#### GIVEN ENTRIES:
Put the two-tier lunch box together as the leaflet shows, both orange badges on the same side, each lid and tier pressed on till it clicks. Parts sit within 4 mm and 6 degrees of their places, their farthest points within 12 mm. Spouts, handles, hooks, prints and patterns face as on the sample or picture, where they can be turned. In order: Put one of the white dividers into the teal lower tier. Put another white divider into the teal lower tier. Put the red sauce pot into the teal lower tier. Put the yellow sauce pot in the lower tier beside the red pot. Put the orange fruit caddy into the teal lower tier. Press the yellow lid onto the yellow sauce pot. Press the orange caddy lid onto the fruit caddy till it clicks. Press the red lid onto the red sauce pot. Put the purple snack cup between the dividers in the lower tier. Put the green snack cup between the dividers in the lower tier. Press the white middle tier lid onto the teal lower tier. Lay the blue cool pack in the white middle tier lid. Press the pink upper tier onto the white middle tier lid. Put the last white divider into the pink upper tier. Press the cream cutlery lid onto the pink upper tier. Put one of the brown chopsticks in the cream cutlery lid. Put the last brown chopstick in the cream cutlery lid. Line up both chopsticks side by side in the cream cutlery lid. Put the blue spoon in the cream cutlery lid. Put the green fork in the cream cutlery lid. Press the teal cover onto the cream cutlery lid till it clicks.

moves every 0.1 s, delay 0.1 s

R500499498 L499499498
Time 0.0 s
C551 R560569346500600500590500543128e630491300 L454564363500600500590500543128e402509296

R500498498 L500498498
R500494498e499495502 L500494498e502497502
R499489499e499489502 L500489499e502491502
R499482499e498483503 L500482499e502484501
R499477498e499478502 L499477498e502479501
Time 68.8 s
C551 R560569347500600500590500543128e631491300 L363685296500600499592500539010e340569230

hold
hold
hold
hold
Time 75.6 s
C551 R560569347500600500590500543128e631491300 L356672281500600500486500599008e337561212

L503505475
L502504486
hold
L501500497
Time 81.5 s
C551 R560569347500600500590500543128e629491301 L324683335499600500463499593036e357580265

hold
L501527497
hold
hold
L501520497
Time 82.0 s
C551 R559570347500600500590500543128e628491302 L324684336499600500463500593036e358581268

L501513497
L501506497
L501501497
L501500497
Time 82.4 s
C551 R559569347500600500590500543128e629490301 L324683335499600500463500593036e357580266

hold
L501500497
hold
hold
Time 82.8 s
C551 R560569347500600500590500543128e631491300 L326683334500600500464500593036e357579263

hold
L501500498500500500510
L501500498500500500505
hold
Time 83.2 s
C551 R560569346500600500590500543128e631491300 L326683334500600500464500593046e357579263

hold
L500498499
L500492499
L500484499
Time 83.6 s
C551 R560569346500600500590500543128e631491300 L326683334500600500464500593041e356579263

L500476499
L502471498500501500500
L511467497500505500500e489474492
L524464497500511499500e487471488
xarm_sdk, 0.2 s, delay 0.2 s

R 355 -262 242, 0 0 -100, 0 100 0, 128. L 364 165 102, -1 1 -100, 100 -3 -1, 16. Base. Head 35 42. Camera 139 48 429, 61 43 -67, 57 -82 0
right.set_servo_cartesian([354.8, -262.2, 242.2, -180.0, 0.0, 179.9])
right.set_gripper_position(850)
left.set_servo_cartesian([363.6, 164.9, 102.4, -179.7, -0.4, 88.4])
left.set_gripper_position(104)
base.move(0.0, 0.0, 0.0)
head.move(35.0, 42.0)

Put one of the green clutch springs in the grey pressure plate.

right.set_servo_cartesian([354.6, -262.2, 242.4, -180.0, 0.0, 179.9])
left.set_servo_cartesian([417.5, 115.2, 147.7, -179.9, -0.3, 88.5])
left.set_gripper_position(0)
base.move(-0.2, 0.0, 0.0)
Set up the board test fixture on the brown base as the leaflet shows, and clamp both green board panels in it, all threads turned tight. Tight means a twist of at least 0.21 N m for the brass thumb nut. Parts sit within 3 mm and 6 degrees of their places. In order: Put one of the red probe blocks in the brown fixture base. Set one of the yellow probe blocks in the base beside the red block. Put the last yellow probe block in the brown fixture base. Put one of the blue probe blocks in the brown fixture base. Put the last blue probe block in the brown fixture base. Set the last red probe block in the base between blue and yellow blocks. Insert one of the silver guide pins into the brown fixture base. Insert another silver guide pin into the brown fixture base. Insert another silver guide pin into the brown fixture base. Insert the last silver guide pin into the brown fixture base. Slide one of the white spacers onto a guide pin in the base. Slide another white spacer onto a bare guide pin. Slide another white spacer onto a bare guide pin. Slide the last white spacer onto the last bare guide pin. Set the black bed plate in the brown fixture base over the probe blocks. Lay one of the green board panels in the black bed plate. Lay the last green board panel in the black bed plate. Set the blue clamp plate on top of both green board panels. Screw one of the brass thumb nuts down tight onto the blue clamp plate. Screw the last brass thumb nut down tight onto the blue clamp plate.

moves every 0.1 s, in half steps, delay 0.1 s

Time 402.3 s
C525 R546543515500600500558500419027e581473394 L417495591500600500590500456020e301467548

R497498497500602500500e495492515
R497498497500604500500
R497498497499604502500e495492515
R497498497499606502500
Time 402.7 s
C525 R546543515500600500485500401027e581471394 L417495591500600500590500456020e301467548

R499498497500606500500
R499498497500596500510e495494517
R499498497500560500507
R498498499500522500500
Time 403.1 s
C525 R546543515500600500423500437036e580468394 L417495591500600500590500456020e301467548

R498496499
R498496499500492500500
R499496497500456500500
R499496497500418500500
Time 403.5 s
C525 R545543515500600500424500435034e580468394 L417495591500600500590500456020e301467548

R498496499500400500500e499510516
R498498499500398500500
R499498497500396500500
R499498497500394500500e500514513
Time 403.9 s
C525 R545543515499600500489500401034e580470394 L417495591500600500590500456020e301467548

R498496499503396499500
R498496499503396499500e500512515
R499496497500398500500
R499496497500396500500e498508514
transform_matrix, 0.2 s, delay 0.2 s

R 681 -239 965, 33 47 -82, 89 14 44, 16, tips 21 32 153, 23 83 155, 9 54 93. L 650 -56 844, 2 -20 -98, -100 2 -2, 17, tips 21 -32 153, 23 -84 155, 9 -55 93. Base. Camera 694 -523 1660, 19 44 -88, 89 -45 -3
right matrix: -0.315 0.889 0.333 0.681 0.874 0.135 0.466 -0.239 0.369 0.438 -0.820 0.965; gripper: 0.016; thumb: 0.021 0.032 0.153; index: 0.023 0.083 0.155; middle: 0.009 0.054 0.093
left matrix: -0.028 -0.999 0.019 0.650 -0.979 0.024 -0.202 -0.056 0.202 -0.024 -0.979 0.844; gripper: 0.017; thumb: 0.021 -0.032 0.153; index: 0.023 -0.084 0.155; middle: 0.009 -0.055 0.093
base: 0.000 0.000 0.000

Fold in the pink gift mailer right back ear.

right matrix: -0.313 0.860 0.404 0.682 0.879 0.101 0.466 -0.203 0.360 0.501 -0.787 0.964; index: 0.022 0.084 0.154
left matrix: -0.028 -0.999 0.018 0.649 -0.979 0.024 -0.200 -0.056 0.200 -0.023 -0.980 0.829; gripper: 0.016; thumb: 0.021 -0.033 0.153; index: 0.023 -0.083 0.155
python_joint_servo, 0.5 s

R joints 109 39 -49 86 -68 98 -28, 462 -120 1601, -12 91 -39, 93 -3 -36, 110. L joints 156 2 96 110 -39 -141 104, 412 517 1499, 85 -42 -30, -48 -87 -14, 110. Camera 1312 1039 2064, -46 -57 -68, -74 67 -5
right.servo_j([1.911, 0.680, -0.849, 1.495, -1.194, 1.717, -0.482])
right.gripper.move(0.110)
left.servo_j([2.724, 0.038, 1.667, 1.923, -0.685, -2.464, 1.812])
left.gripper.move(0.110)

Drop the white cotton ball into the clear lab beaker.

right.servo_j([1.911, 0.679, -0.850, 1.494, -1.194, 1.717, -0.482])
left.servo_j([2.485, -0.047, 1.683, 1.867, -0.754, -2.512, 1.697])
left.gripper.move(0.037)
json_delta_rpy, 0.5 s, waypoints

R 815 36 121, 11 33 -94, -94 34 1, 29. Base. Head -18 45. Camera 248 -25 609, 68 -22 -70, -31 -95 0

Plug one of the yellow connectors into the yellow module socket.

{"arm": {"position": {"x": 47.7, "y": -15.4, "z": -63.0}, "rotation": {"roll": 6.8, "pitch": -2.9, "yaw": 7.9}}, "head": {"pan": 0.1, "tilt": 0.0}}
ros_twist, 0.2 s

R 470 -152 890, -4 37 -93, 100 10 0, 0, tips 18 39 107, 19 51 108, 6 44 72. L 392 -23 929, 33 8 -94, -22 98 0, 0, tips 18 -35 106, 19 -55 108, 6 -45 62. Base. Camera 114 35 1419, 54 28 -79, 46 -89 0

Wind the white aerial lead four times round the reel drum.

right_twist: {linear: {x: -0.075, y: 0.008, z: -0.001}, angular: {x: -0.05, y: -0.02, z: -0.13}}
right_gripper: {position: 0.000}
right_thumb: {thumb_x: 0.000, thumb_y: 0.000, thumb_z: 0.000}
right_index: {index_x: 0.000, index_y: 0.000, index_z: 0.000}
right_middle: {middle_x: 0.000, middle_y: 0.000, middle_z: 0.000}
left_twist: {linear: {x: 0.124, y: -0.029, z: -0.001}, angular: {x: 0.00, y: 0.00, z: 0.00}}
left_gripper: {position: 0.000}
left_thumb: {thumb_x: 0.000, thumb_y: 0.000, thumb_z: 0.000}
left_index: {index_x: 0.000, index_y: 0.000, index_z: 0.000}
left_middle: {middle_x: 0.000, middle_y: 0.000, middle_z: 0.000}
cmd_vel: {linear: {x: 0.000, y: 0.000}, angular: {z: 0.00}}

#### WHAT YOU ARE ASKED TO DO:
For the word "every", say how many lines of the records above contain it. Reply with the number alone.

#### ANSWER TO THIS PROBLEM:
2